I'm also curious about making something like this work as a general purpose allocator (as alluded to by the README). For that it would be necessary to make a reverse lookup from pointer address to allocation handle, which would require something like a red-black tree covering the address space, which would no longer be 0(1). If anyone has ideas on this front, I would be happy to hear them.
This algorithm is so clever and kind of a game changer. Allocating and freeing are fast real time operations (only dozens of CPU cycles and a few memory writes). It kind of makes "bump allocators" obsolete because this allocator is almost as fast but supports trimming and freeing allocations as well. This algorithm requires more memory but the amount is quite low.

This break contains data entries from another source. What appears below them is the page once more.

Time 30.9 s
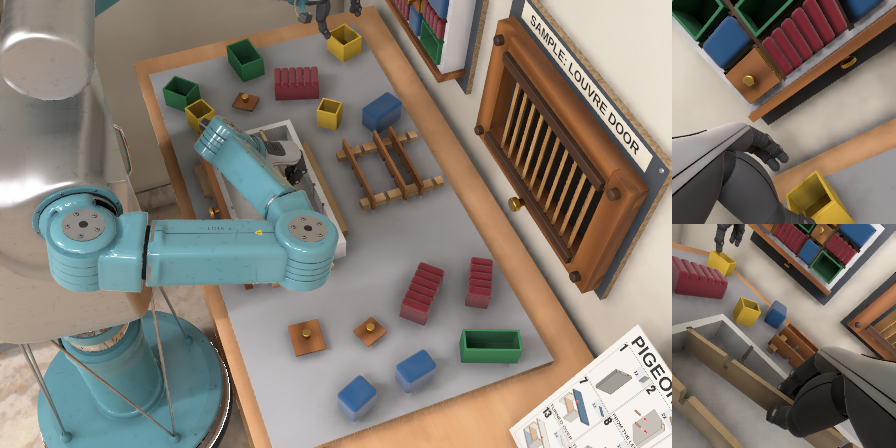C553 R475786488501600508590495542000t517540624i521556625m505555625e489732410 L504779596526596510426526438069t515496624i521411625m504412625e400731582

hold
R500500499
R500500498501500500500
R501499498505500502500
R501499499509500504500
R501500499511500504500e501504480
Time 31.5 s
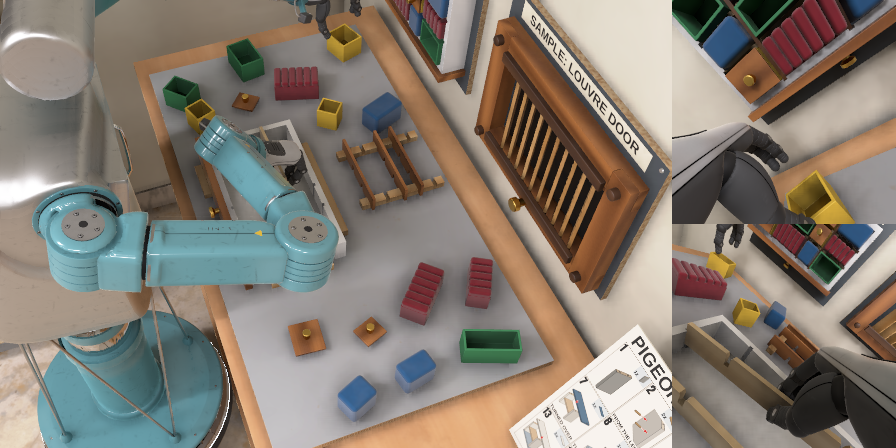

A radix tree can solve this: https://en.wikipedia.org/wiki/Radix_tree
I used one way, way back to do exactly the same thing: upon a free, I needed to look up all of the metadata for an address. For a 32-bit address space, you can just allocate a giant array up front, and use the address as an index. For a 64-bit address space, it's obviously way too big to statically allocate it up front. A radix tree neatly solves the problem. An arbitrarily sized radix tree is not constant lookup, but for reasons I honestly cannot remember, for a 64-bit address space, it's guaranteed to only be 3 levels deep.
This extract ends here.